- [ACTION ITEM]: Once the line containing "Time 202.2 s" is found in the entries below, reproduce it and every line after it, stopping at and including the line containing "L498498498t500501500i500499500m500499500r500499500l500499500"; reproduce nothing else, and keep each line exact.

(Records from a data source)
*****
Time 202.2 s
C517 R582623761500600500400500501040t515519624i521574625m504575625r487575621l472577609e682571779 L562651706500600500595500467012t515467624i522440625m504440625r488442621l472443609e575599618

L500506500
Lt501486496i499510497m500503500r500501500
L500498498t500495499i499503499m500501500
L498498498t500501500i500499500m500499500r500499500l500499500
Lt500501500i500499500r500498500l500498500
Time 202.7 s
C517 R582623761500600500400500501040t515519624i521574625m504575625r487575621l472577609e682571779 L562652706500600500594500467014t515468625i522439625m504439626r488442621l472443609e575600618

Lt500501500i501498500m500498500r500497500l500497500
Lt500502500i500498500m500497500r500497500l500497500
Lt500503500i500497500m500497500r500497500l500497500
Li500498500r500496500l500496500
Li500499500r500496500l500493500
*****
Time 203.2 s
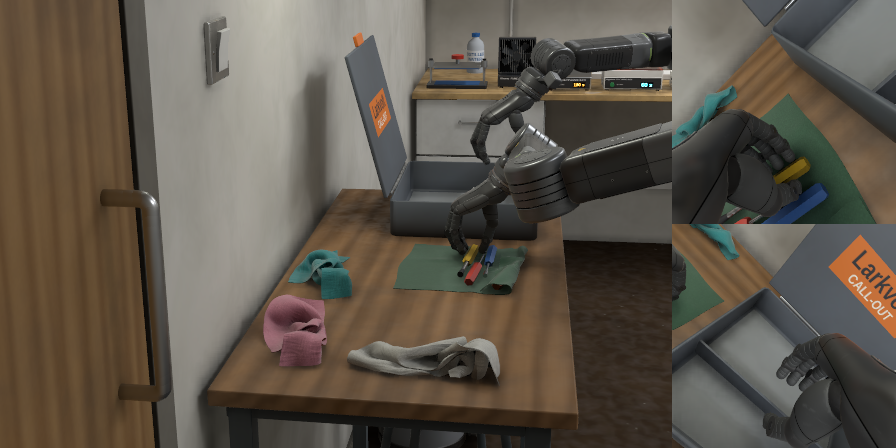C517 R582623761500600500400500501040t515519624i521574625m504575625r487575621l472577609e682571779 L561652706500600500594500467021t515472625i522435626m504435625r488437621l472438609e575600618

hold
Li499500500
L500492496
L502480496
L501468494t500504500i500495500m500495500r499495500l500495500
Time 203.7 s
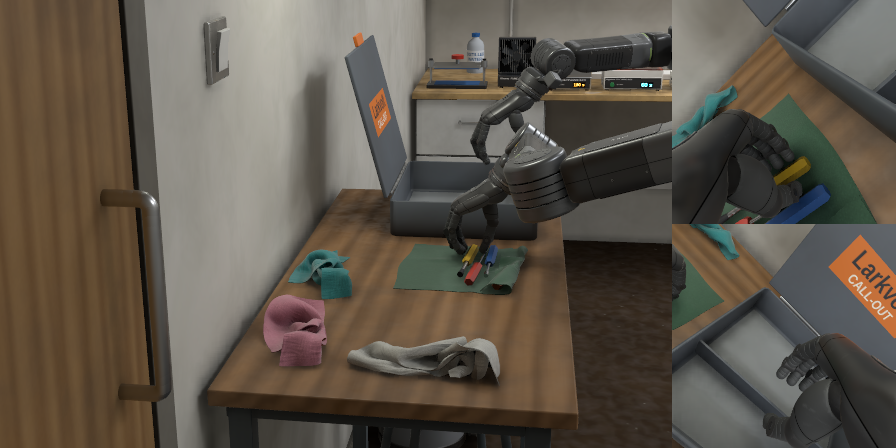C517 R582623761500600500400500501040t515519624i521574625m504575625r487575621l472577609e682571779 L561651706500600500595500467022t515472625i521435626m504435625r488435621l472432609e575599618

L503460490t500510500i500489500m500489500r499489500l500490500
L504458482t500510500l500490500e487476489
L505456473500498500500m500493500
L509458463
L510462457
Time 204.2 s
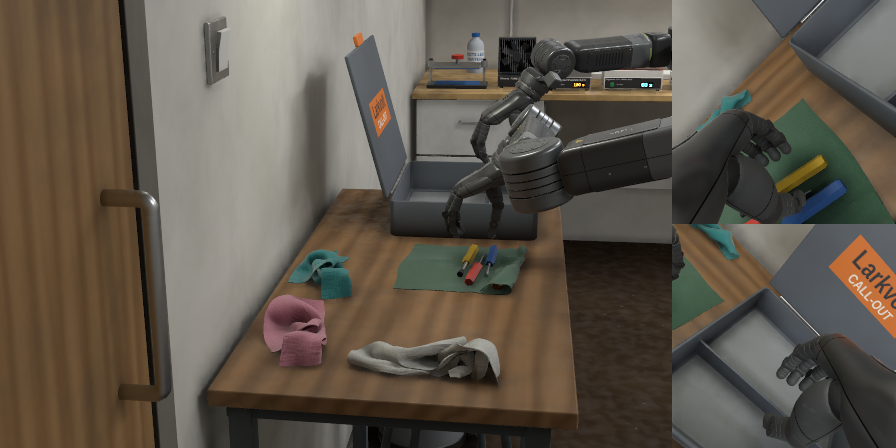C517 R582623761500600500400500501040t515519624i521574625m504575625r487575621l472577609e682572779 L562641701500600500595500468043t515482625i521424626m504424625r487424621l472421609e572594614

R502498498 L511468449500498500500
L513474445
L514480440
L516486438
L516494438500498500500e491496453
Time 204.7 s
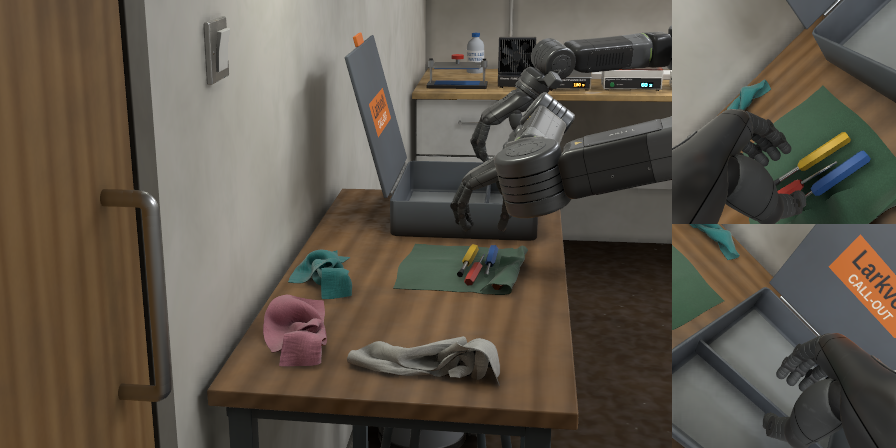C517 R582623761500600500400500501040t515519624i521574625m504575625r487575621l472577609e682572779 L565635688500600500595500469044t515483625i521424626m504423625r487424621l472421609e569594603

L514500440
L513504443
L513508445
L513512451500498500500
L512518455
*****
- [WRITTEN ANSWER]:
Time 202.2 s
C517 R582623761500600500400500501040t515519624i521574625m504575625r487575621l472577609e682571779 L562651706500600500595500467012t515467624i522440625m504440625r488442621l472443609e575599618

L500506500
Lt501486496i499510497m500503500r500501500
L500498498t500495499i499503499m500501500
L498498498t500501500i500499500m500499500r500499500l500499500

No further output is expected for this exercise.